The voyage took eighteen days and began in SS Bontekoe, a Dutch ship of unimpeachable standing until she took on a deck cargo of cattle at Soembara Besar. Fortunately the British agent at Sourabaya managed to transfer the New Zealanders to a KPM ship which landed them in Singapore via Samarang and Muntok, on the island of Bangka, on 13 October 1941.

On arrival the dental section went to Tebrau, about seven miles from Johore on the Kota Tinggi road. Headquarters for the unit was established there and it was decided to set up a general hospital with medical and dental sections, with sick quarters detached from it.

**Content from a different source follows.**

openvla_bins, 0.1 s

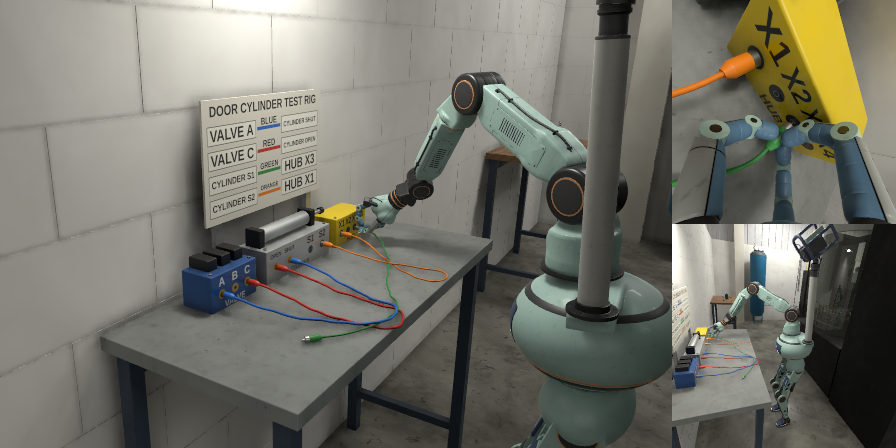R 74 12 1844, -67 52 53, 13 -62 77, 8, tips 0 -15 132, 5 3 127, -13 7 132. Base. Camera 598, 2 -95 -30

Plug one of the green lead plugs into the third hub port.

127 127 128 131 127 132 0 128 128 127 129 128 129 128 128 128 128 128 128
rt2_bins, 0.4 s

Having regard to the opposition from the RAF to the sending of an NZDC section to Malaya, Captain McCowan, as soon as he had set up his equipment, invited Group Captain Bodie, commander of medical and dental personnel in the Far East, to come and inspect. He also extended an invitation to Squadron Leaders Grey and Jessop, RAF dental officers at Seletar.

1 Wg Cdr N. H. North; Dunedin; born Chandpur, East Bengal, 7 Feb 1908; obstetrician; medical officer No. 1 Aerodrome Construction Unit, Malaya, Aug 1941–Mar 1942; OC Malaria Control Unit, 3 NZ Div, Sep 1942–Aug 1943; SMO Northern Group, RNZAF, Aug 1943–Jan 1945.